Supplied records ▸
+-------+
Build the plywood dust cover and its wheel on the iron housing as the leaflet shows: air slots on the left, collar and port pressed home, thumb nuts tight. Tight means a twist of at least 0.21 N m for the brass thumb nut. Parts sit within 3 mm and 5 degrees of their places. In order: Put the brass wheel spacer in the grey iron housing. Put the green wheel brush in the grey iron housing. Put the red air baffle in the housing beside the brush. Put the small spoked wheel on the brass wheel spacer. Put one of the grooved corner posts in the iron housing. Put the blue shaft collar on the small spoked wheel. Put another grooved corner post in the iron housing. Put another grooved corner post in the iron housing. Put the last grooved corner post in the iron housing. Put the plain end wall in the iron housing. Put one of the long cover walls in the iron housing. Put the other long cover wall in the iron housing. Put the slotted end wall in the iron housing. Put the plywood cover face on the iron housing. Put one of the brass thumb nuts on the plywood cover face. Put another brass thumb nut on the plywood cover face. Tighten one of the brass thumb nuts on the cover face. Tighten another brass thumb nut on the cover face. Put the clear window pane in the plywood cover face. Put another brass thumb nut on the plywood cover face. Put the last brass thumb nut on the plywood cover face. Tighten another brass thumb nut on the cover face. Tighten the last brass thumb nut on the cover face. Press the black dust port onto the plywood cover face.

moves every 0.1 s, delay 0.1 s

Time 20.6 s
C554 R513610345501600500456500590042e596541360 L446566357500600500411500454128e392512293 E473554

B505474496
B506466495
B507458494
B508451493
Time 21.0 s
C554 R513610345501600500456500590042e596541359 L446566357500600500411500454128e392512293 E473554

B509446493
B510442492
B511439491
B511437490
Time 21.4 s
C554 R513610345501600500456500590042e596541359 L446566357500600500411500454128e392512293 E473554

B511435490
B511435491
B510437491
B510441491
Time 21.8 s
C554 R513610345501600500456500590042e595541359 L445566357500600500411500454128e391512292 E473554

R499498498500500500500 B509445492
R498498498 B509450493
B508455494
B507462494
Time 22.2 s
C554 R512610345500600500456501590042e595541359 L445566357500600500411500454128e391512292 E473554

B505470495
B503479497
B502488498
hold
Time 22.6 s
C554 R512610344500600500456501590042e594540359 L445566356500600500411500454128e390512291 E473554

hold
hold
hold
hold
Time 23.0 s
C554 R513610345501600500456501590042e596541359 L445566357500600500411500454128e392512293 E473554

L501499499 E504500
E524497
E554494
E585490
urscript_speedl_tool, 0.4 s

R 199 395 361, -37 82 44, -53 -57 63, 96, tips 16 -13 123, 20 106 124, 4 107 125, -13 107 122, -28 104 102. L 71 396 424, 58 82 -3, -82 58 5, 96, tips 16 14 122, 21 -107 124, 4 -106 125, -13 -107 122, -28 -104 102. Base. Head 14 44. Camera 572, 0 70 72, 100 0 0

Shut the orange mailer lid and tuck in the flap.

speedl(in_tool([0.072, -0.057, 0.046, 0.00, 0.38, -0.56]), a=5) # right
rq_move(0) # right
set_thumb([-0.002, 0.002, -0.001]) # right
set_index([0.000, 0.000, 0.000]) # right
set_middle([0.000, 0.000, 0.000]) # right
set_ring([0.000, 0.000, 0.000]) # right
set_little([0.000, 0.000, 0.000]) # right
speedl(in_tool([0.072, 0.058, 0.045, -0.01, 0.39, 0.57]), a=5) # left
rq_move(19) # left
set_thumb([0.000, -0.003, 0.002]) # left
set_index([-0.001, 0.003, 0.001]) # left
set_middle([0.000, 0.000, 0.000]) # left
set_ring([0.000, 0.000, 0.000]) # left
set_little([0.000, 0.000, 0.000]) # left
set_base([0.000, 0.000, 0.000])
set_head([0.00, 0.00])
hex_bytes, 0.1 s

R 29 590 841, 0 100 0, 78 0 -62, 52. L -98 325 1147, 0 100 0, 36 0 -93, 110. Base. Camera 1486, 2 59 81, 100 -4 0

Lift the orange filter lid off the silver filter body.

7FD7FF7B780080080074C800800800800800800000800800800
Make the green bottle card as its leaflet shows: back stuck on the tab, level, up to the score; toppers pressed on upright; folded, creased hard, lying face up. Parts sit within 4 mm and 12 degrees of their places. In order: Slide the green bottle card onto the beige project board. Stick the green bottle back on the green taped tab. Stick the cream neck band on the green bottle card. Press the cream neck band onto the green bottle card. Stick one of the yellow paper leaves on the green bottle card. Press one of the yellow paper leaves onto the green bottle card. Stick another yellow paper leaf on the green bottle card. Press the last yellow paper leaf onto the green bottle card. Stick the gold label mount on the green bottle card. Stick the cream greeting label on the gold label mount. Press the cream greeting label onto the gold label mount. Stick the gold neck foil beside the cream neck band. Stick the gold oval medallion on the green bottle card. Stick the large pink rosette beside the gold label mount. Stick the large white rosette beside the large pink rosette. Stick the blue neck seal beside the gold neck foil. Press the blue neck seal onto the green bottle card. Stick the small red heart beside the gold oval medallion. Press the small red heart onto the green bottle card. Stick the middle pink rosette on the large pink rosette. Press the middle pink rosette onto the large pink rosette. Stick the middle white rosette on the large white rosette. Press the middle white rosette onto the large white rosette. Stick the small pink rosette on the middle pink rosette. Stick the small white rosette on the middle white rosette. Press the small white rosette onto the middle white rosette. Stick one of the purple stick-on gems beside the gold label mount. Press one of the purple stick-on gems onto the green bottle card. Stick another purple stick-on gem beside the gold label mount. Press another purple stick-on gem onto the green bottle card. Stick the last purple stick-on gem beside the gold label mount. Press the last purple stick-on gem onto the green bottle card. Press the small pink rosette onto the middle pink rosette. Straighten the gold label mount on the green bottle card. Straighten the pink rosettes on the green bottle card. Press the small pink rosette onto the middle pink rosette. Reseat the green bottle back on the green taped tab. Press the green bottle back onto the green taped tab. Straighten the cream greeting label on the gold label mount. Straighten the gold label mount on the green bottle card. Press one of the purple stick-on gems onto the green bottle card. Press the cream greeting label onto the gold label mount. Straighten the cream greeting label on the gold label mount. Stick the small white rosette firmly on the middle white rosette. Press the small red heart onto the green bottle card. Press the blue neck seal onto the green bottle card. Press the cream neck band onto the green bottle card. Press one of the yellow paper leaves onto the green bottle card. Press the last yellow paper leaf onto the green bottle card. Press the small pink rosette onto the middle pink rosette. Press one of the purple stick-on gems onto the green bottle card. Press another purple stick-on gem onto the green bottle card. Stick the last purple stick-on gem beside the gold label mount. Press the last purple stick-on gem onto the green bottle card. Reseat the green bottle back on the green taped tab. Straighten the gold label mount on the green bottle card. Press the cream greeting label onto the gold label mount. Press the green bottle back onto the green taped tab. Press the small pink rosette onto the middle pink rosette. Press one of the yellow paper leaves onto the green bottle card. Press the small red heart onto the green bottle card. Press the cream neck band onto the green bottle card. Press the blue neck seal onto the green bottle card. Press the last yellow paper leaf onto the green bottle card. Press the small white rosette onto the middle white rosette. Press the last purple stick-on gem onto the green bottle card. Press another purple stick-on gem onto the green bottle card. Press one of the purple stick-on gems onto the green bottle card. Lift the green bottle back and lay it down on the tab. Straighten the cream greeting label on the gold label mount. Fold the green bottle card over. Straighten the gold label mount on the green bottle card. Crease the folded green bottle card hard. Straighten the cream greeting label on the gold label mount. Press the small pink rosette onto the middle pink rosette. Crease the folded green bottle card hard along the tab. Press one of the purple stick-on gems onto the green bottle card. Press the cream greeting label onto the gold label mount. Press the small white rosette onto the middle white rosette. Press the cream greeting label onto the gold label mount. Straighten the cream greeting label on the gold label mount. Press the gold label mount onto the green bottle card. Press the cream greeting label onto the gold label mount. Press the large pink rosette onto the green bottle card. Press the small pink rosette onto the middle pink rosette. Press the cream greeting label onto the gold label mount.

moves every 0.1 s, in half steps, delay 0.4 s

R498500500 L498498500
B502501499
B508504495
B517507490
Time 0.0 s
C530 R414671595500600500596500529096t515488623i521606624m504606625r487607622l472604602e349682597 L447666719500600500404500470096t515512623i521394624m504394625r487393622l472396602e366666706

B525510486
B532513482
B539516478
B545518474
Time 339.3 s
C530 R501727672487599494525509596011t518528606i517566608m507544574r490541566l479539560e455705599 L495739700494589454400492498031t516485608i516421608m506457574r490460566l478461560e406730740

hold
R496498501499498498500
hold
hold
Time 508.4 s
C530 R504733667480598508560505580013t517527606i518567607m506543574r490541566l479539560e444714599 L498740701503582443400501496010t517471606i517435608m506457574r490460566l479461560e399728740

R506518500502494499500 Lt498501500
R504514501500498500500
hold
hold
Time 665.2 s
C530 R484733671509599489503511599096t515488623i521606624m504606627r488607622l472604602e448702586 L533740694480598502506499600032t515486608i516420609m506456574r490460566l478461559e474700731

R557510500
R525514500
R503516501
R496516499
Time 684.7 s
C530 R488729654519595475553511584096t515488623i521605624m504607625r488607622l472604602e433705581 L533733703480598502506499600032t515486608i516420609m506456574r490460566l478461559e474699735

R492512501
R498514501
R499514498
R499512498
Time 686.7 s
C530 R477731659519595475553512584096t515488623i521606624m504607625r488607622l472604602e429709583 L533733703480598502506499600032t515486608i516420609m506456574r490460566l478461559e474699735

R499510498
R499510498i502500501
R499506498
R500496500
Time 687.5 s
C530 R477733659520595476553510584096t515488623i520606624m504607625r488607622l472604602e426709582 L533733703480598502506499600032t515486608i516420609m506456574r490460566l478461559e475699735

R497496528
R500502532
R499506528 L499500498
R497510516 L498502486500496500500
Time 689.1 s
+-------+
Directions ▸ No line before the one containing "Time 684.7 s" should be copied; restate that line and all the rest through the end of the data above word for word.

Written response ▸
Time 684.7 s
C530 R488729654519595475553511584096t515488623i521605624m504607625r488607622l472604602e433705581 L533733703480598502506499600032t515486608i516420609m506456574r490460566l478461559e474699735

R492512501
R498514501
R499514498
R499512498
Time 686.7 s
C530 R477731659519595475553512584096t515488623i521606624m504607625r488607622l472604602e429709583 L533733703480598502506499600032t515486608i516420609m506456574r490460566l478461559e474699735

R499510498
R499510498i502500501
R499506498
R500496500
Time 687.5 s
C530 R477733659520595476553510584096t515488623i520606624m504607625r488607622l472604602e426709582 L533733703480598502506499600032t515486608i516420609m506456574r490460566l478461559e475699735

R497496528
R500502532
R499506528 L499500498
R497510516 L498502486500496500500
Time 689.1 s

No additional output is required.